Of note, Takahashi said in that he does not think the model can be used as a standalone tool, but should be used as "an adjunct in our decision-making process."
He added that he and his colleagues would like to conduct a prospective study examining how radiologists interact with the model's predictions. "We'd like to present the model's output to radiologists and assess how they use it for interpretation and compare the combined performance of radiologist and model to the radiologist alone in predicting clinically significant prostate cancer," he explained.
For this study, Takahashi and colleagues used data from patients without known prostate cancer at a single academic institution who underwent MRI from January 2017 to December 2019.
A total of 6,141 examinations from 5,555 individual patients met the inclusion criteria, with the final sample containing 5,735 examinations from 5,215 individual patients (mean age 66 years). Of these 1,514 examinations (1,454 patients) showed clinically significant prostate cancer.
Because the output from the deep learning model does not include tumor location, the researchers used a gradient-weighted class activation map (Grad-CAM) to show tumor localization.
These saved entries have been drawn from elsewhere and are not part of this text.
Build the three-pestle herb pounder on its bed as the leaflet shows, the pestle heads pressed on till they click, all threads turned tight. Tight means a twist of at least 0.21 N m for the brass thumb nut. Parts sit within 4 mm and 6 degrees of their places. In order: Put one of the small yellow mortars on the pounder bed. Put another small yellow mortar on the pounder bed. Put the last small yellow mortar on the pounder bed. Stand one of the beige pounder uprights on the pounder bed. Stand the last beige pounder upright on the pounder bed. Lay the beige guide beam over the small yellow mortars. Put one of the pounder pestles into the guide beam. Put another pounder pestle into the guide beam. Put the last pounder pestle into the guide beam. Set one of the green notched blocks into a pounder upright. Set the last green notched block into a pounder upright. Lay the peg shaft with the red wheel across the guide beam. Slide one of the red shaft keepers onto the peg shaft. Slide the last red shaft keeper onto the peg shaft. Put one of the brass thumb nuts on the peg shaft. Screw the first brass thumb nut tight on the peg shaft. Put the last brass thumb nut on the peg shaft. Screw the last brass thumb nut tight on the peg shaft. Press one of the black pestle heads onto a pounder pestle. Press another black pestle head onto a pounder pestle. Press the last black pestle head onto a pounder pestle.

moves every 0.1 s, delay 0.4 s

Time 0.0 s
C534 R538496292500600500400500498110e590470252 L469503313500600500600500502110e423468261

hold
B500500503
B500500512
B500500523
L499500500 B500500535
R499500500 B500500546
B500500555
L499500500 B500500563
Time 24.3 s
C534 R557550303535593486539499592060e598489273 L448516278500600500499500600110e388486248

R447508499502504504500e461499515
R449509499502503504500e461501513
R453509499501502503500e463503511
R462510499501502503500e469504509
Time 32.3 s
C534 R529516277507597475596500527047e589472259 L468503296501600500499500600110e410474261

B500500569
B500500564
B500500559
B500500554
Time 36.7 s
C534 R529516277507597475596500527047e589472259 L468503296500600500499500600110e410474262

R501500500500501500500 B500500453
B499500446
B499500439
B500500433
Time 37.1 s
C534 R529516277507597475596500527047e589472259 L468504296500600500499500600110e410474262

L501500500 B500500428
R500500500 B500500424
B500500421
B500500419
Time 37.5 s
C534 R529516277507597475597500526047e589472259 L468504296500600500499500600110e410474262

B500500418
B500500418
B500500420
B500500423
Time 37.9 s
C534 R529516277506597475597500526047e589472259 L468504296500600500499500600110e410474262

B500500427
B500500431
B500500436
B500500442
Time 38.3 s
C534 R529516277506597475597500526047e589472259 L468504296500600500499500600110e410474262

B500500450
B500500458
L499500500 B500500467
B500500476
For true-positive examinations, Grad-CAM consistently highlighted clinically significant lesions, the authors said.
They also determined that integrating clinical features such as serum PSA levels and gland volumes with the deep learning image-only model and with radiologists' interpretations further improved the AUC on the internal test set.
Takahashi and colleagues acknowledged the study has limitations, including the fact that only radiologists who specialized in prostate MRI participated in the study.
"It is anticipated that the model will perform better than and further improve the diagnostic accuracy of trainees and general radiologists," they wrote.
Disclosures
This study was supported by a grant from the Mayo Foundation for Education and Research.
Takahashi had no disclosures.
Co-authors reported relationships with Boston Scientific, Applaud Medical, BD Peripheral, Virtuoso, GSD Healthcare, the National Institutes of Health, the Department of Defense, the Society for Imaging Informatics in Medicine, the Temerty Centre for AI Research and Education in Medicine, VoiceIt, Yunu, and FlowSIGMA.
Johnson had no disclosures. Chandarana reported an institutional/departmental master research agreement with Siemens Healthineers, payment for speaker bureaus from Siemens Healthineers, support for attending meetings or travel from the PRECEDE Consortium, and patents in the GRASP imaging method and machine learning-based assessment of image quality.
Primary Source
Radiology
Cai JC, et al "Fully automated deep learning model to detect clinically significant prostate cancer at MRI" Radiology 2024; DOI: 10.1148/radiol.232635.
Secondary Source
Radiology
Johnson PM, Chandarana H "AI-powered diagnostics: Transforming prostate cancer diagnosis with MRI" Radiology 2024; DOI: 10.1148/radiol.241009.